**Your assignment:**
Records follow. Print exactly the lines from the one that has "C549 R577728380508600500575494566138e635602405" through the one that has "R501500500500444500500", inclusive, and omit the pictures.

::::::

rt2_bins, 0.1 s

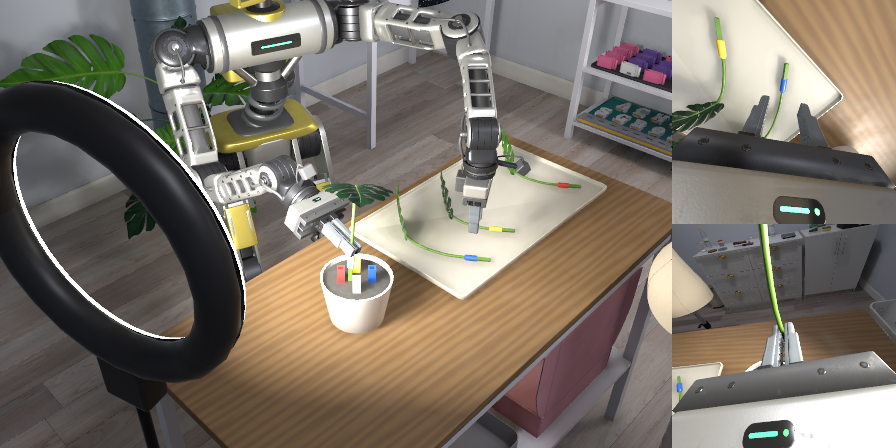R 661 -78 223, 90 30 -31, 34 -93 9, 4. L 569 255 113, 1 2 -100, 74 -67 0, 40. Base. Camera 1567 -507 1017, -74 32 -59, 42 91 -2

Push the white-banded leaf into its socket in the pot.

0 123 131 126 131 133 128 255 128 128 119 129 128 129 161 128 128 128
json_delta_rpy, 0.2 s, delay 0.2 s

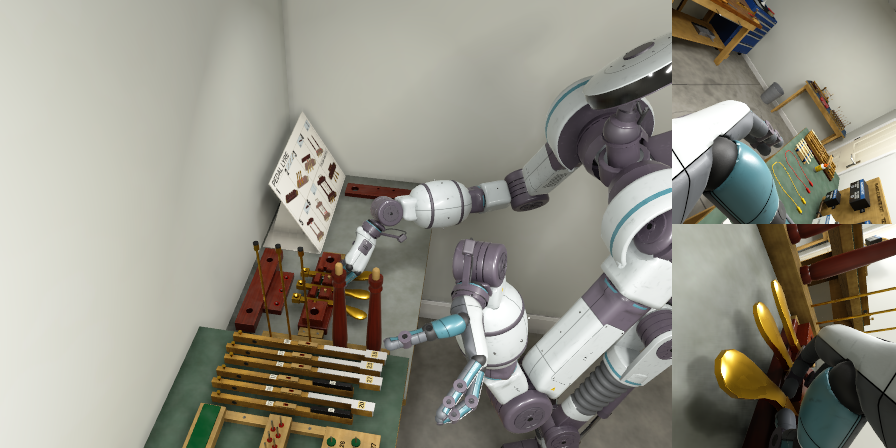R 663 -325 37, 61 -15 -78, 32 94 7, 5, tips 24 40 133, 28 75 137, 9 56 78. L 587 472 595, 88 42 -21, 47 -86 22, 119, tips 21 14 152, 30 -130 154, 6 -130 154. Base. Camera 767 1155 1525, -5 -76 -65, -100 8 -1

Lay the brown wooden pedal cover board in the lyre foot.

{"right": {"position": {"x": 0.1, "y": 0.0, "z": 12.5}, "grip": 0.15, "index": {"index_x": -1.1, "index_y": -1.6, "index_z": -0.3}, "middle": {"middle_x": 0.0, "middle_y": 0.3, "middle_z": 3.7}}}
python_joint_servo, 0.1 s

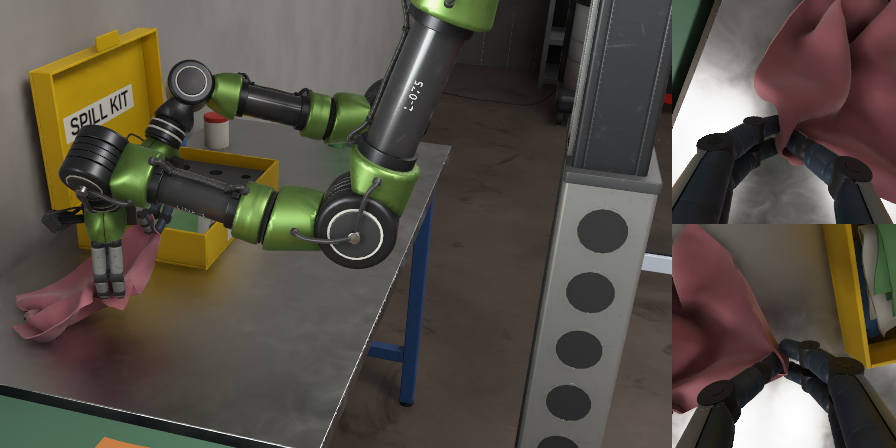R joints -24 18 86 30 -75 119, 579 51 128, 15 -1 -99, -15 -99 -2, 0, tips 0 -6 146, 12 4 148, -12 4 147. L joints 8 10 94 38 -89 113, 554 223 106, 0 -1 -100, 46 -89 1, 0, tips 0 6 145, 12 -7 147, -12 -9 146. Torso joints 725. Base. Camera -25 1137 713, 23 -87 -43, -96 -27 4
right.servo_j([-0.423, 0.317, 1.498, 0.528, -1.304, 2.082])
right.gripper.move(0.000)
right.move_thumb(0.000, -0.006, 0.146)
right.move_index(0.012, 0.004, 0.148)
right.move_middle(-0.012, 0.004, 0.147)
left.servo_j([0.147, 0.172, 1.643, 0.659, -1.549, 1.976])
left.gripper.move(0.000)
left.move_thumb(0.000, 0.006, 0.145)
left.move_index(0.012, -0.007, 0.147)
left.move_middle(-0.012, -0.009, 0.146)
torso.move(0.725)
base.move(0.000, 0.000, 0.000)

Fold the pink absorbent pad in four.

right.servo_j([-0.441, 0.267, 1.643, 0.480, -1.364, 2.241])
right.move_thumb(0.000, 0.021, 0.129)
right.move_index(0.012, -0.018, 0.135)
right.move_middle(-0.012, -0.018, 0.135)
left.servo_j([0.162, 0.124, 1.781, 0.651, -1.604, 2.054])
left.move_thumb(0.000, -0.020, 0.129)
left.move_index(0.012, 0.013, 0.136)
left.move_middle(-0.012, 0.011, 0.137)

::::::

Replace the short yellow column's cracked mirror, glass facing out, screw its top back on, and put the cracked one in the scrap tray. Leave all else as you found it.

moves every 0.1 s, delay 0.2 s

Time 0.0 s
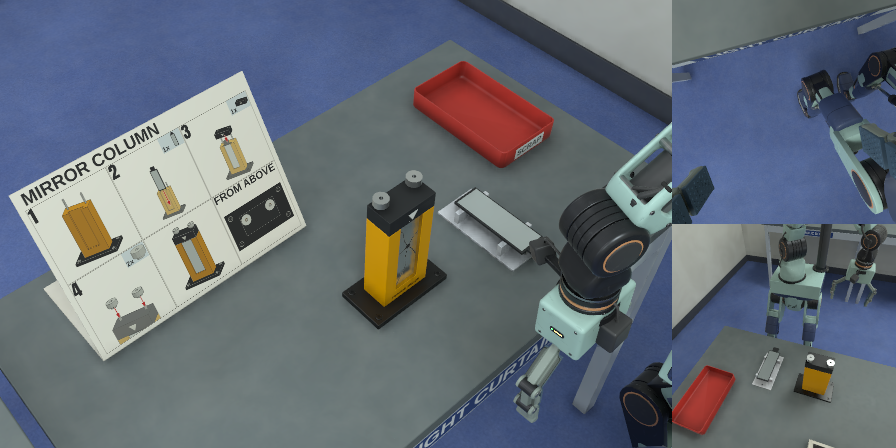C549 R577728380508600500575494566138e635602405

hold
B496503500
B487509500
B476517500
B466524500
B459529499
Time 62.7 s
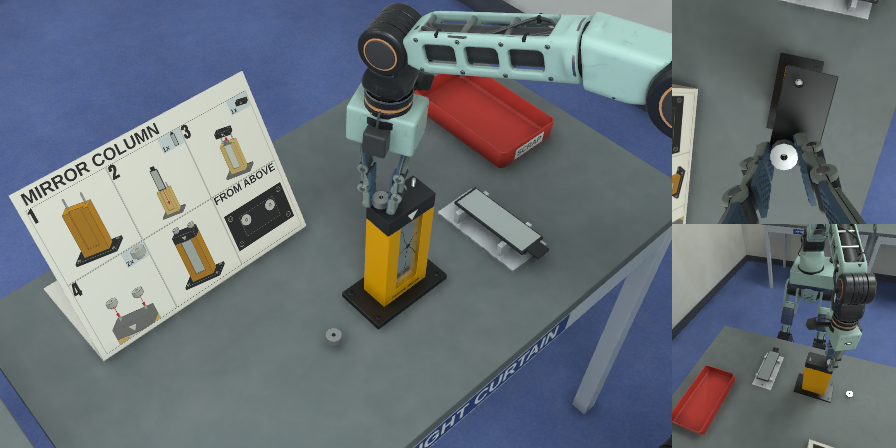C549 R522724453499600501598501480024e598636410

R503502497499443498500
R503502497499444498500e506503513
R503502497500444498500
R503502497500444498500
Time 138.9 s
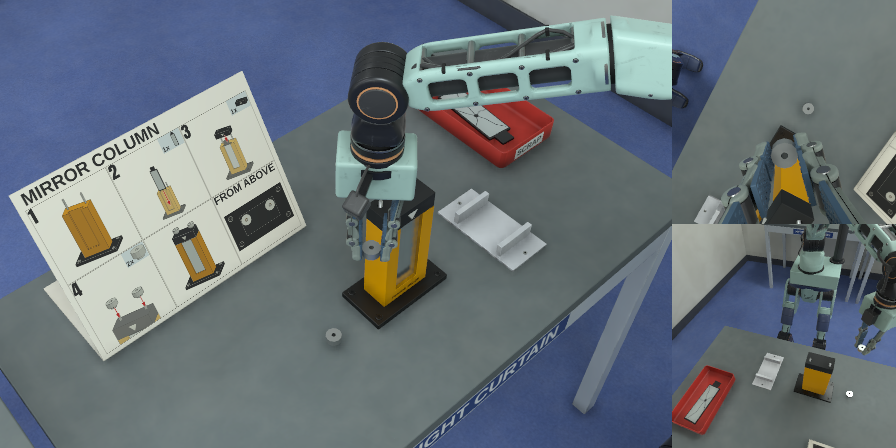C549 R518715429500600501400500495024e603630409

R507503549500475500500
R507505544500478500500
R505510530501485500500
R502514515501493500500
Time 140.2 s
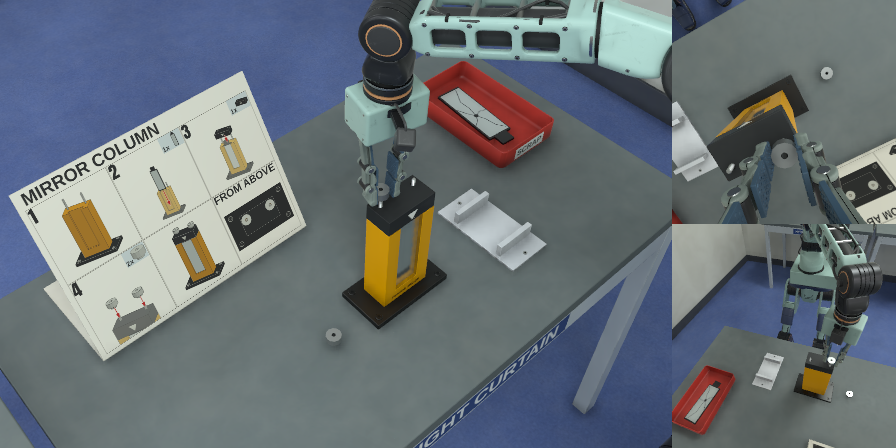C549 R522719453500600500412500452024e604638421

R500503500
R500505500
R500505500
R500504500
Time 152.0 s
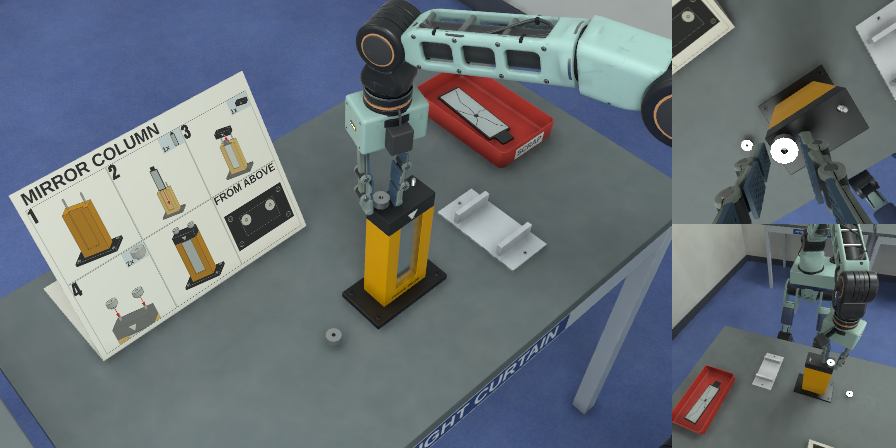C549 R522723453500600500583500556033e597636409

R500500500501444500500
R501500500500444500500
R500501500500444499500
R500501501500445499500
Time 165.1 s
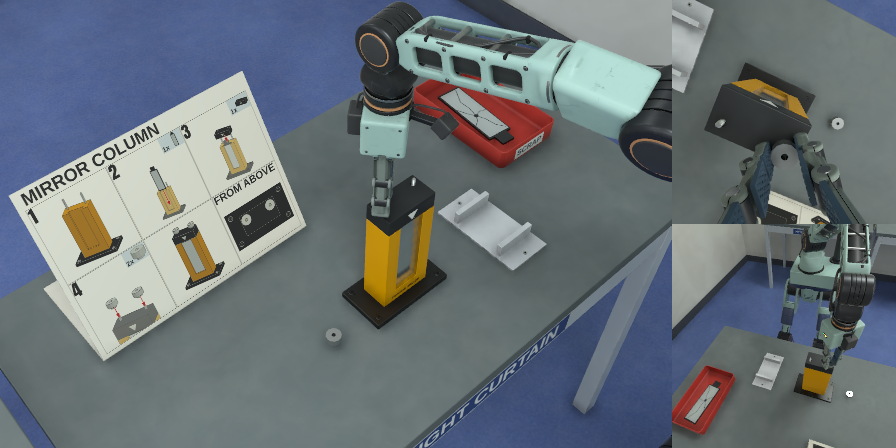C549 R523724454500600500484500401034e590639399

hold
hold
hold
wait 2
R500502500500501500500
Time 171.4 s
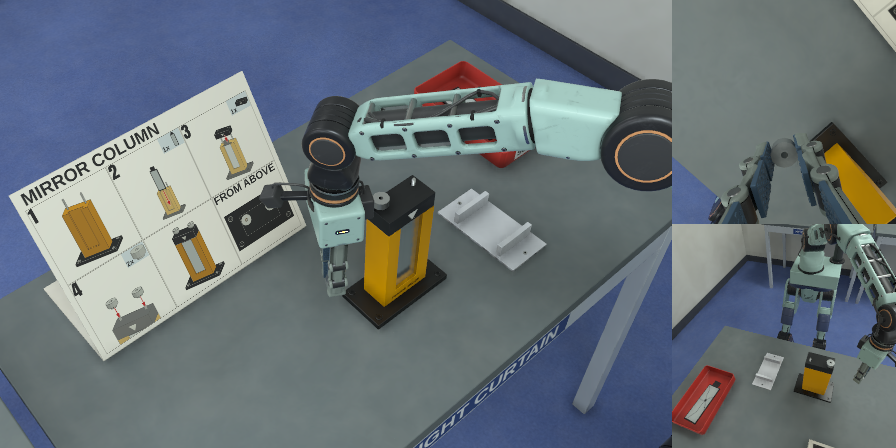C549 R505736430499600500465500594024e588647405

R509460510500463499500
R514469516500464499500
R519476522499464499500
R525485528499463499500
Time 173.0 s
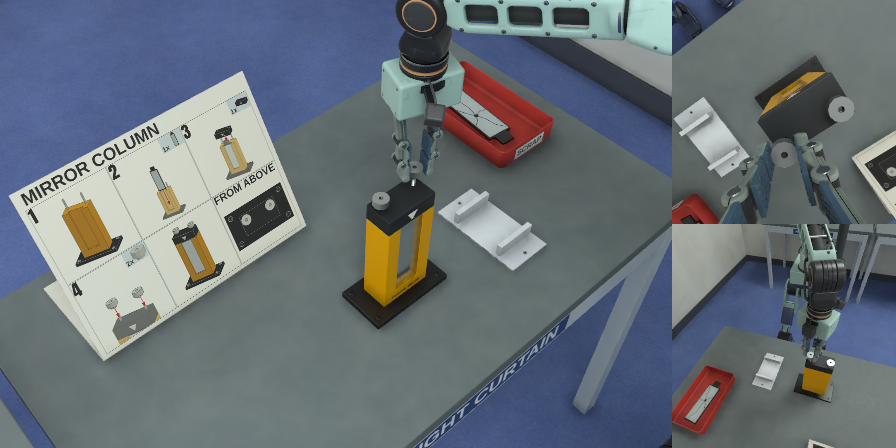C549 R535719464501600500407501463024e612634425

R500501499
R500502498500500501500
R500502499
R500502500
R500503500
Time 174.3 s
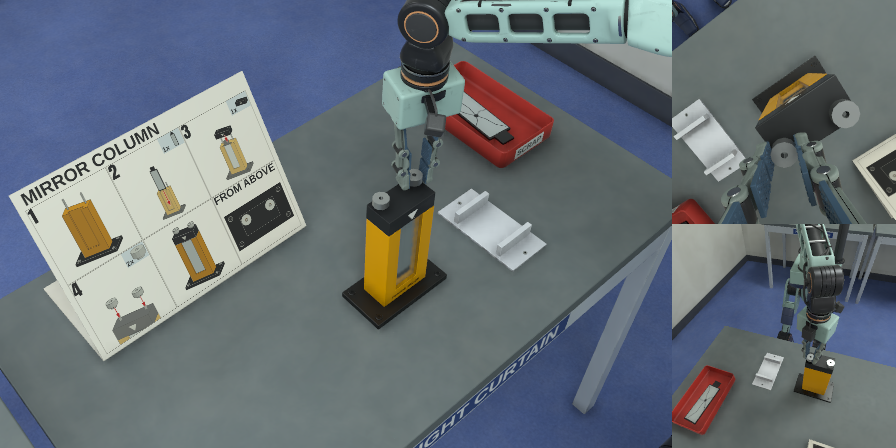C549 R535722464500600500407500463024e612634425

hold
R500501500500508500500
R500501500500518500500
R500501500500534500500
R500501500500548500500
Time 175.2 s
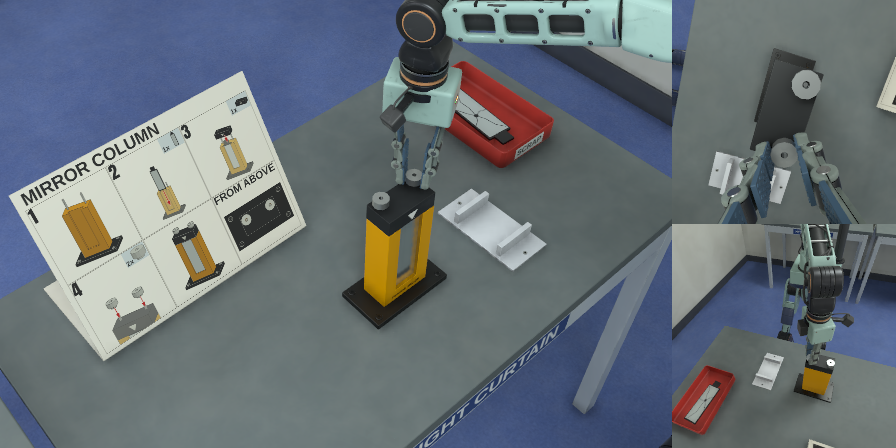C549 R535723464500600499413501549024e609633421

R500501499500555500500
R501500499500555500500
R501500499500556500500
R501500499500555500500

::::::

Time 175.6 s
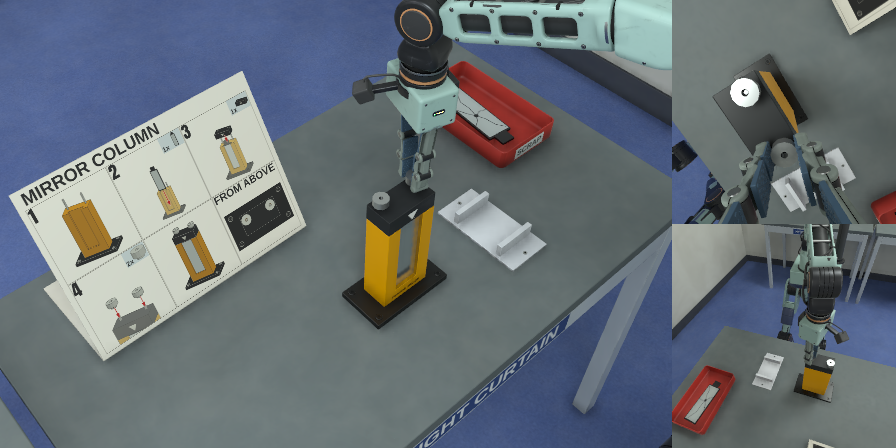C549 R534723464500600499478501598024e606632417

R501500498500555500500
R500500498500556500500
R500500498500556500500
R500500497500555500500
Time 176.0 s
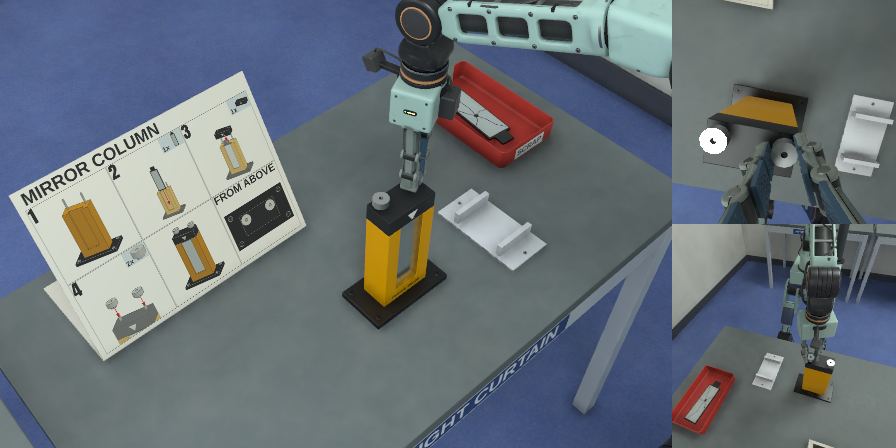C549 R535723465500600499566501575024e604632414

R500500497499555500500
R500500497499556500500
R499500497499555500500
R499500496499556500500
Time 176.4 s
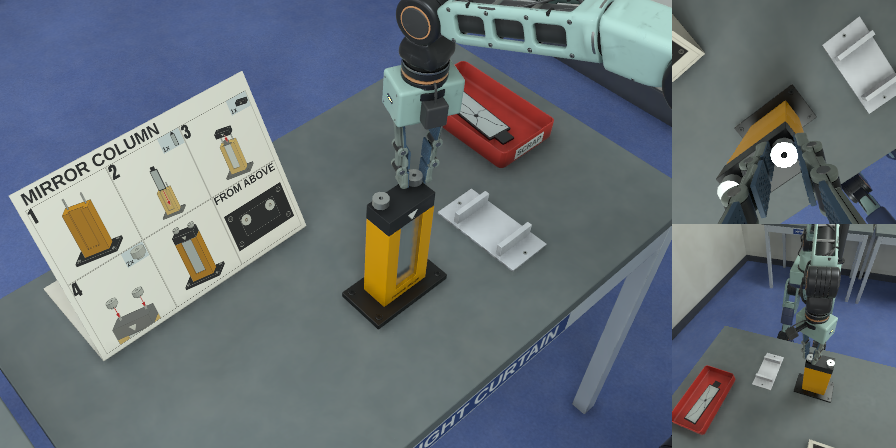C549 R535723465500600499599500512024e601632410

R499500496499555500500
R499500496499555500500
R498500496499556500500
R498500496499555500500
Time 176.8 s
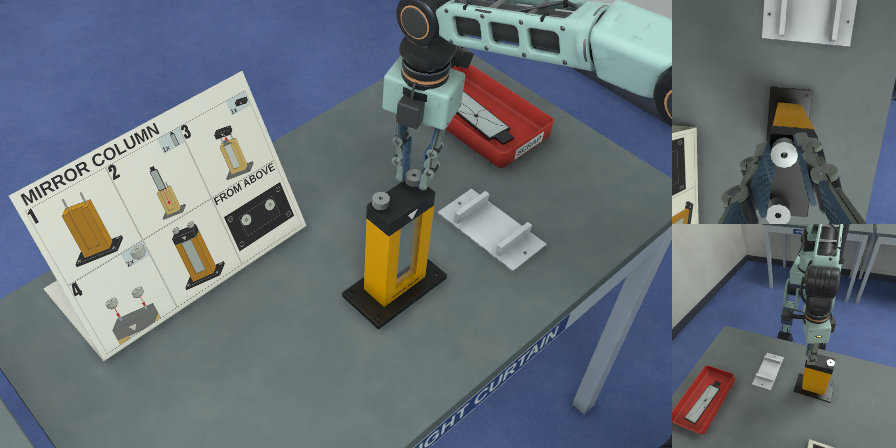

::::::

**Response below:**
C549 R577728380508600500575494566138e635602405

hold
B496503500
B487509500
B476517500
B466524500
B459529499
Time 62.7 s
C549 R522724453499600501598501480024e598636410

R503502497499443498500
R503502497499444498500e506503513
R503502497500444498500
R503502497500444498500
Time 138.9 s
C549 R518715429500600501400500495024e603630409

R507503549500475500500
R507505544500478500500
R505510530501485500500
R502514515501493500500
Time 140.2 s
C549 R522719453500600500412500452024e604638421

R500503500
R500505500
R500505500
R500504500
Time 152.0 s
C549 R522723453500600500583500556033e597636409

R500500500501444500500
R501500500500444500500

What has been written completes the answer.